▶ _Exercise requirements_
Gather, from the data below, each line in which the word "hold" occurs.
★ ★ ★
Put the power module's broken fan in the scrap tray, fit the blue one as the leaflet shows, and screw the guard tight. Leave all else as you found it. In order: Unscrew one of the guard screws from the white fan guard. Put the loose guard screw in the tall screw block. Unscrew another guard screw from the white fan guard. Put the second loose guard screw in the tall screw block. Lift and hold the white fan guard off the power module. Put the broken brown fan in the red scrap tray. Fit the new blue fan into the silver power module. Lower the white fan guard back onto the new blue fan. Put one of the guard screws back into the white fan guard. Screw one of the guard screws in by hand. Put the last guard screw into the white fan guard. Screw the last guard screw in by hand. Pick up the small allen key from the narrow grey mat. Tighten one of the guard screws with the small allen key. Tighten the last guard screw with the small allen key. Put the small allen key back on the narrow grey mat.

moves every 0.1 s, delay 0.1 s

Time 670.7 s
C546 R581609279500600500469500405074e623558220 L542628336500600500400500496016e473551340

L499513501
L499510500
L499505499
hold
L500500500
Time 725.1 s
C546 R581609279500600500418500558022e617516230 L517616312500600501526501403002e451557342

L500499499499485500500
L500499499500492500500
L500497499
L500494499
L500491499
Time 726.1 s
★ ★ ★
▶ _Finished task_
Put the power module's broken fan in the scrap tray, fit the blue one as the leaflet shows, and screw the guard tight. Leave all else as you found it. In order: Unscrew one of the guard screws from the white fan guard. Put the loose guard screw in the tall screw block. Unscrew another guard screw from the white fan guard. Put the second loose guard screw in the tall screw block. Lift and hold the white fan guard off the power module. Put the broken brown fan in the red scrap tray. Fit the new blue fan into the silver power module. Lower the white fan guard back onto the new blue fan. Put one of the guard screws back into the white fan guard. Screw one of the guard screws in by hand. Put the last guard screw into the white fan guard. Screw the last guard screw in by hand. Pick up the small allen key from the narrow grey mat. Tighten one of the guard screws with the small allen key. Tighten the last guard screw with the small allen key. Put the small allen key back on the narrow grey mat.
hold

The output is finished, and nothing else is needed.